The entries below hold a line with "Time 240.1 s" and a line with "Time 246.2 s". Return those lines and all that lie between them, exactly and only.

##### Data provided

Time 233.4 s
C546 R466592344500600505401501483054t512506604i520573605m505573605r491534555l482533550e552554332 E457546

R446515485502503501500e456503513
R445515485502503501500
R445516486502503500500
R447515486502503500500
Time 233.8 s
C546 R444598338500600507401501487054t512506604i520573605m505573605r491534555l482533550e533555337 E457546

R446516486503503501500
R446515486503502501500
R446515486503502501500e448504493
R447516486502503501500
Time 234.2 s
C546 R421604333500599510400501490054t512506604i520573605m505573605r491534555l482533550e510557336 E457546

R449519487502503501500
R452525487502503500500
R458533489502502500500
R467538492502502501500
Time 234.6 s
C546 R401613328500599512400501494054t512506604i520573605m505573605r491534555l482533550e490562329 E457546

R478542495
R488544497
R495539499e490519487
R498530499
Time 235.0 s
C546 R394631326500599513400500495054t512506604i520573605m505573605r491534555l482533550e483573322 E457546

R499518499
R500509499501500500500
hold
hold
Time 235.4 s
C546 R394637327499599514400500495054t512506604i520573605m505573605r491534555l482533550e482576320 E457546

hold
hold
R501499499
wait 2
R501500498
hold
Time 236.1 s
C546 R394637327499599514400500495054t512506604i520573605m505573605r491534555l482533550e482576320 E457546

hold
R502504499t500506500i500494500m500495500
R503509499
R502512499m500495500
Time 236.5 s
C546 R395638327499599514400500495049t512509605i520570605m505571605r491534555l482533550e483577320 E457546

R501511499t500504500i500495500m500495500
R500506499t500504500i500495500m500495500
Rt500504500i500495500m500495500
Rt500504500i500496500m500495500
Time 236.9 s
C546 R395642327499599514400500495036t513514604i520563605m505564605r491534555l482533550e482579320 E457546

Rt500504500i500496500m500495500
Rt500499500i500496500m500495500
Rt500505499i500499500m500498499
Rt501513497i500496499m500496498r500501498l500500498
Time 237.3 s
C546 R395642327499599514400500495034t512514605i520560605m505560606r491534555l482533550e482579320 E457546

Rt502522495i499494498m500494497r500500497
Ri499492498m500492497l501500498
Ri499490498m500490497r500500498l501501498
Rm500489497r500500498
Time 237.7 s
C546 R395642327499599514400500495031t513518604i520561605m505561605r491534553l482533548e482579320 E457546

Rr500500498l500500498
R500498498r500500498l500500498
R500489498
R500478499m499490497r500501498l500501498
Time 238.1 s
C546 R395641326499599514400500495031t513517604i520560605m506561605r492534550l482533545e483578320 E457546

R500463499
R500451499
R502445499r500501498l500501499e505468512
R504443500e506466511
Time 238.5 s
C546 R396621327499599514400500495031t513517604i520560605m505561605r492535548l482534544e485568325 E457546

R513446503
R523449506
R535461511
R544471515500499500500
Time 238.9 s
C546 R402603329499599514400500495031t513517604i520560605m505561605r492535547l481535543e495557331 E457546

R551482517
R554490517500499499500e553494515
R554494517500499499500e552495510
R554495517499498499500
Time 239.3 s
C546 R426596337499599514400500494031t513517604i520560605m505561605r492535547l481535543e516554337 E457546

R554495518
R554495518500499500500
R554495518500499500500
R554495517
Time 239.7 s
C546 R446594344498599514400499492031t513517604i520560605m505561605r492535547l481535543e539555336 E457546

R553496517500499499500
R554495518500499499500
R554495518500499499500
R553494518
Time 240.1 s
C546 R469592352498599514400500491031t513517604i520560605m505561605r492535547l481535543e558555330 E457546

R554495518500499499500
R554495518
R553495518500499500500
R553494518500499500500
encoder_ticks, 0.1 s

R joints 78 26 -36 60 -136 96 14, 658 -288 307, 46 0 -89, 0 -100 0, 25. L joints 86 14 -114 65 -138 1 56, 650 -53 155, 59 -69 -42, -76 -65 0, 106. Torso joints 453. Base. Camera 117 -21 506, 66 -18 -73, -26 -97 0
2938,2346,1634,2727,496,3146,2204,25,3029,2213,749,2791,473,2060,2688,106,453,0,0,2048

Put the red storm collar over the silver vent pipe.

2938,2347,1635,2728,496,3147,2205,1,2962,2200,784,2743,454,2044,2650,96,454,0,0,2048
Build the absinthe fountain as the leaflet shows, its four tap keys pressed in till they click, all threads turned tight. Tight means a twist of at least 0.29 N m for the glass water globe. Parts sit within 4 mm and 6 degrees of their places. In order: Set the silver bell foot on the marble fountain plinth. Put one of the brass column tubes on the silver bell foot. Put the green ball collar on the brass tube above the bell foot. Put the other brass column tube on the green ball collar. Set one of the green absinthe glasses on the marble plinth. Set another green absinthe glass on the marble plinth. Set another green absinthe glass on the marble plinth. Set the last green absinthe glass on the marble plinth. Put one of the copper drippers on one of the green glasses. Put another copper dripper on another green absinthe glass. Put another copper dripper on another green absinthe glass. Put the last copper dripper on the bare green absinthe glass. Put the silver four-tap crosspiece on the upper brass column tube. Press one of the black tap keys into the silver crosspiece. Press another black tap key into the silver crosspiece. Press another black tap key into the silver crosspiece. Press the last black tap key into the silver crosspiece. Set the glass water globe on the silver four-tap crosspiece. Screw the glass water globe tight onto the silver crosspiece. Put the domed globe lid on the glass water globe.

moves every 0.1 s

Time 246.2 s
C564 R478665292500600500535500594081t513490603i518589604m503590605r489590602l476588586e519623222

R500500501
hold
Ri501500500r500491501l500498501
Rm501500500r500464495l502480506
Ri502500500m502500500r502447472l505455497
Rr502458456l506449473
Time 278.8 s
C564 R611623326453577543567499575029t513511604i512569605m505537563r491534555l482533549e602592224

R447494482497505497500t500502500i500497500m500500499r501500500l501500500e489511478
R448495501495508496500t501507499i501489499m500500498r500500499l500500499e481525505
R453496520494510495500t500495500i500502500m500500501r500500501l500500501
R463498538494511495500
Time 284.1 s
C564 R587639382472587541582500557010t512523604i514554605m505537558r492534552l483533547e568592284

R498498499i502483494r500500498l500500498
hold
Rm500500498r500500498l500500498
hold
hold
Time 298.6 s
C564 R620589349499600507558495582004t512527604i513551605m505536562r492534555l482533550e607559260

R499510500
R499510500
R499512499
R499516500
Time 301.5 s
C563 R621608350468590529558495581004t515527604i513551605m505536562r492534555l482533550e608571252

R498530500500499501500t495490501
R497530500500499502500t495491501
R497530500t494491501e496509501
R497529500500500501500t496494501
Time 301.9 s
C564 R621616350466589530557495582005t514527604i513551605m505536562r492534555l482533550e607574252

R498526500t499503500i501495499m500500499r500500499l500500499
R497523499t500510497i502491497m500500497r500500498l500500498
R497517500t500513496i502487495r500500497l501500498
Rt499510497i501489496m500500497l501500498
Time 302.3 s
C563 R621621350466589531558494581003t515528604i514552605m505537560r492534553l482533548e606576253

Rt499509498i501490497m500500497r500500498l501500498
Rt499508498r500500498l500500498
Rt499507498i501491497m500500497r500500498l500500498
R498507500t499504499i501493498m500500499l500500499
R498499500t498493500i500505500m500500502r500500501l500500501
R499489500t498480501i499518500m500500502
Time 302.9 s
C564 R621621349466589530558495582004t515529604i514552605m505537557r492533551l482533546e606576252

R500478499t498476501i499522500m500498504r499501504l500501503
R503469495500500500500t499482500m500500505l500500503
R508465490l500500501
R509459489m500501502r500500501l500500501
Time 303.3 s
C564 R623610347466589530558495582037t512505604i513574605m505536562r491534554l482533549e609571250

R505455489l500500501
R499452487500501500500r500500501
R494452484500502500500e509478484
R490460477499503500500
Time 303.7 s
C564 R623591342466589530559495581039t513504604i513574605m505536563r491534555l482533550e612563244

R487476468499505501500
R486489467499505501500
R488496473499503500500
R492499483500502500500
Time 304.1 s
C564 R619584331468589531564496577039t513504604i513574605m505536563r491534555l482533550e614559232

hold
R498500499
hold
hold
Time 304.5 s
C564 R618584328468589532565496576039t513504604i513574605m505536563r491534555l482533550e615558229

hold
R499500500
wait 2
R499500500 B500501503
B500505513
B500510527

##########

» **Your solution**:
Time 240.1 s
C546 R469592352498599514400500491031t513517604i520560605m505561605r492535547l481535543e558555330 E457546

R554495518500499499500
R554495518
R553495518500499500500
R553494518500499500500
encoder_ticks, 0.1 s

R joints 78 26 -36 60 -136 96 14, 658 -288 307, 46 0 -89, 0 -100 0, 25. L joints 86 14 -114 65 -138 1 56, 650 -53 155, 59 -69 -42, -76 -65 0, 106. Torso joints 453. Base. Camera 117 -21 506, 66 -18 -73, -26 -97 0
2938,2346,1634,2727,496,3146,2204,25,3029,2213,749,2791,473,2060,2688,106,453,0,0,2048

Put the red storm collar over the silver vent pipe.

2938,2347,1635,2728,496,3147,2205,1,2962,2200,784,2743,454,2044,2650,96,454,0,0,2048
Build the absinthe fountain as the leaflet shows, its four tap keys pressed in till they click, all threads turned tight. Tight means a twist of at least 0.29 N m for the glass water globe. Parts sit within 4 mm and 6 degrees of their places. In order: Set the silver bell foot on the marble fountain plinth. Put one of the brass column tubes on the silver bell foot. Put the green ball collar on the brass tube above the bell foot. Put the other brass column tube on the green ball collar. Set one of the green absinthe glasses on the marble plinth. Set another green absinthe glass on the marble plinth. Set another green absinthe glass on the marble plinth. Set the last green absinthe glass on the marble plinth. Put one of the copper drippers on one of the green glasses. Put another copper dripper on another green absinthe glass. Put another copper dripper on another green absinthe glass. Put the last copper dripper on the bare green absinthe glass. Put the silver four-tap crosspiece on the upper brass column tube. Press one of the black tap keys into the silver crosspiece. Press another black tap key into the silver crosspiece. Press another black tap key into the silver crosspiece. Press the last black tap key into the silver crosspiece. Set the glass water globe on the silver four-tap crosspiece. Screw the glass water globe tight onto the silver crosspiece. Put the domed globe lid on the glass water globe.

moves every 0.1 s

Time 246.2 s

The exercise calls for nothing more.